The area has tripled in size since 2003; new terrain was opened to the southeast-facing slopes on the Montana side of the border in December 2003, and on the northwest-facing North Side (in Idaho) in 2006. There are two double chairlifts, one quad chairlift and one triple chairlift at Lookout Pass, whose average annual snowfall exceeds 350 inches (890 cm).

The elevation of the highway pass on I-90 is a moderate 4,720 feet (1,440 m). The historic Mullan Pass, constructed as a wagon road by the U.S. Army in 1860, is about three miles (5 km) east-northeast as the crow flies, at 5,168 feet (1,575 m). Lookout Pass is considered the eastern boundary of Idaho's Silver Valley mining region.

Opened 88 years ago in 1935, the Lookout Pass ski area operates under a special-use permit of the U.S. Forest Service, in the Idaho Panhandle National Forests (formerly the Coeur d'Alene National Forest). Gradual enhancement of the area has occurred over the decades, and the first chairlift was installed in the summer of 1982.

The community ski hill, run by the nonprofit Idaho Ski Club, was sold in 1992 to Lookout Recreation, Inc., a company formed by two 27-year-old former college roommates, Don Walde of Wallace and Jim Fowler. After seven years, it was sold in 1999 to Lookout Associates, headed by Phil Edholm, and plans for expansion soon followed.

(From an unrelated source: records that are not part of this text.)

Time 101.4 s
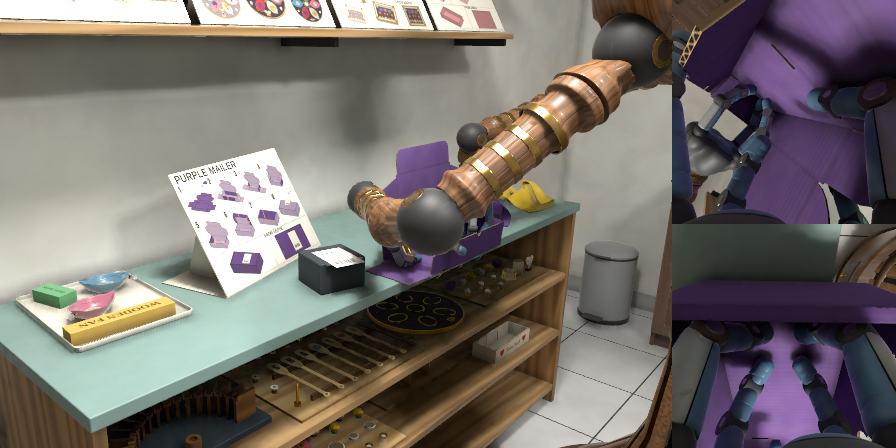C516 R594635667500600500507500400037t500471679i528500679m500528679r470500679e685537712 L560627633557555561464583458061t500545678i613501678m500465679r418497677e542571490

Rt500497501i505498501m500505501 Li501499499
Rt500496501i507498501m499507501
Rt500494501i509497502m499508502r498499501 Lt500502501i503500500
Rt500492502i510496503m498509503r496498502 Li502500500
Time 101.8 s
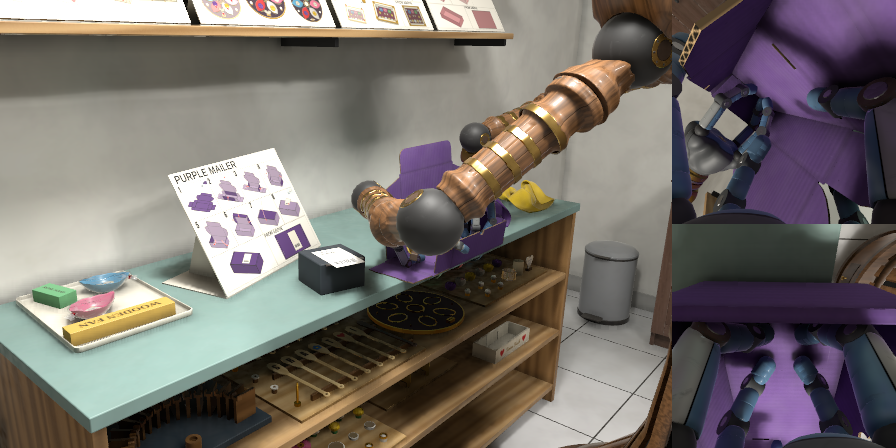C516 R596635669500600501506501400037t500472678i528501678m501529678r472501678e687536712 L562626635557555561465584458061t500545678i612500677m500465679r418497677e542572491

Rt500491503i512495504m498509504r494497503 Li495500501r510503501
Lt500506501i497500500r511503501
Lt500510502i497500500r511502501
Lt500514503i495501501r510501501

A new portion of the ski area opened on December 26, 2003, on the Montana side of the border (which is irregular in this area, following mountains, and is actually due south, see topo map). The new Timber Wolf double chair and five new runs increased the vertical drop (by lowering the base to 4,500 feet (1,370 m)), and the longest new run 1.2 miles (1.9 km) in length. Two of the new runs are rated advanced and three are rated intermediate, with views of the St. Regis and Copper Basins. Additional expansion in 2006 with a chairlift on the Idaho "North Side" opened additional intermediate and expert terrain. In the summer of 2020 the original Chair #1, a 1982 Riblet center-pole double, was replaced by a new Skytrac fixed grip quad.

Lookout Pass has two freestyle terrain parks, and a quarter pipe that is 1,111 feet (340 m).

U.S. Ski Team

  • Beverly Anderson (born 1938) – 1960 Olympian
  • Jim Barrier (1940–2000) – 1960 Olympian

Route of the Hiawatha Trail

Lookout Pass is also a primary staging area for the Route of the Hiawatha Trail, a mountain bike rail trail, which begins in Montana and runs downhill through tunnels and over trestles to the North Fork of the St. Joe River, fifteen miles (24 km) away.

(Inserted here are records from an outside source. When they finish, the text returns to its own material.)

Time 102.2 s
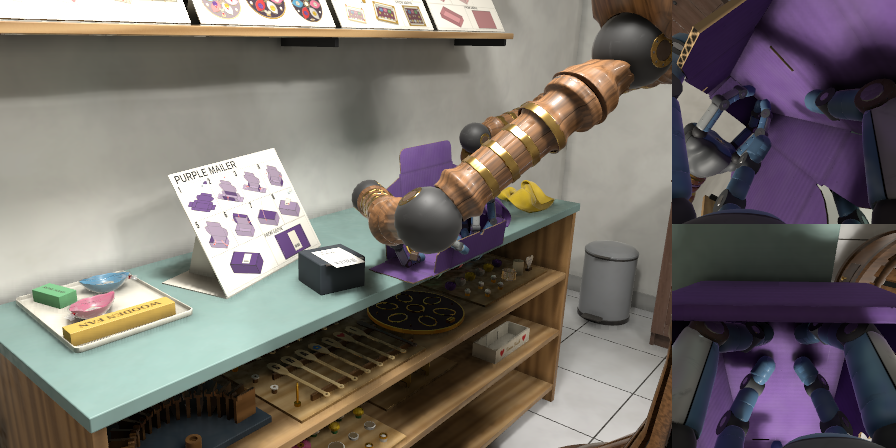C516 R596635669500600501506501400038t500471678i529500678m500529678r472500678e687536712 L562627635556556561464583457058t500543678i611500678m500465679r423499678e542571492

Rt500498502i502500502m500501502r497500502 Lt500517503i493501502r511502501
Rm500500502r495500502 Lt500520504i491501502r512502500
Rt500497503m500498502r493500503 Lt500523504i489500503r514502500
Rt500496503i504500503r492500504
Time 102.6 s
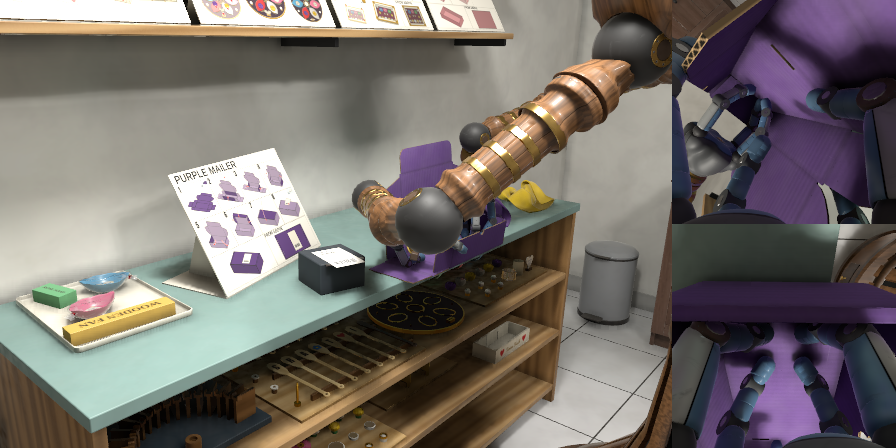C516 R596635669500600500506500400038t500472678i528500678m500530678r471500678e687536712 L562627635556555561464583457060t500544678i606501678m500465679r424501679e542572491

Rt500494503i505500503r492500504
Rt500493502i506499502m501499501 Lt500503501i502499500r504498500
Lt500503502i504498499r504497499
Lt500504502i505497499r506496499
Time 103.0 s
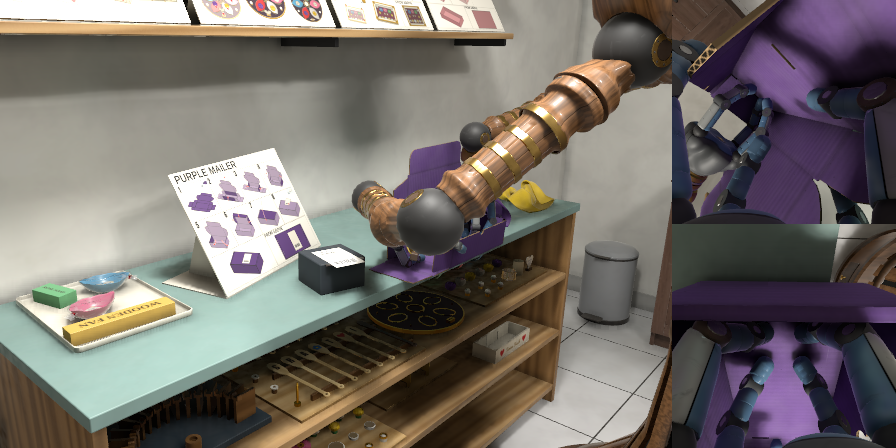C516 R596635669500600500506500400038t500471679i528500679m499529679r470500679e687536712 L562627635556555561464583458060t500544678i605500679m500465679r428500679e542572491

It is named for the Olympian Hiawatha passenger trains (1947–61) of the Chicago, Milwaukee, St. Paul and Pacific Railroad ("The Milwaukee Road"), on whose abandoned rights of way, trestles, and tunnels the gravel trail rests. Now completed, the Route of the Hiawatha Trail stretches from St. Regis, Montana, to Pearson, Idaho, (elevation 3,150 feet (960 m)), several miles north of Avery, (equidistantly south of Mullan).

The Route of the Hiawatha Trail now includes the tunnel at St. Paul Pass, which is 1.66 miles (2.7 km) in length at an elevation of 4,150 feet (1,260 m). Bus service is available to take bicycle riders back to the start of the trail. A fee is charged for riding the trail, and during the winter months the trail is closed. Parking and unimproved camping spots are available at the trail's start, as well as at the end of the trail. Several other trails are nearby for further exploration; one of these follows the old road along the North Fork of the St. Joe River to Avery and has an improved campground at its start.

Another nearby rail trail is the Trail of the Coeur d'Alenes; from Mullan it travels over seventy miles (110 km) westbound, descending the Coeur d'Alene River through Silver Valley and crossing Lake Coeur d'Alene. It follows the former right-of-way of the Union Pacific Railroad.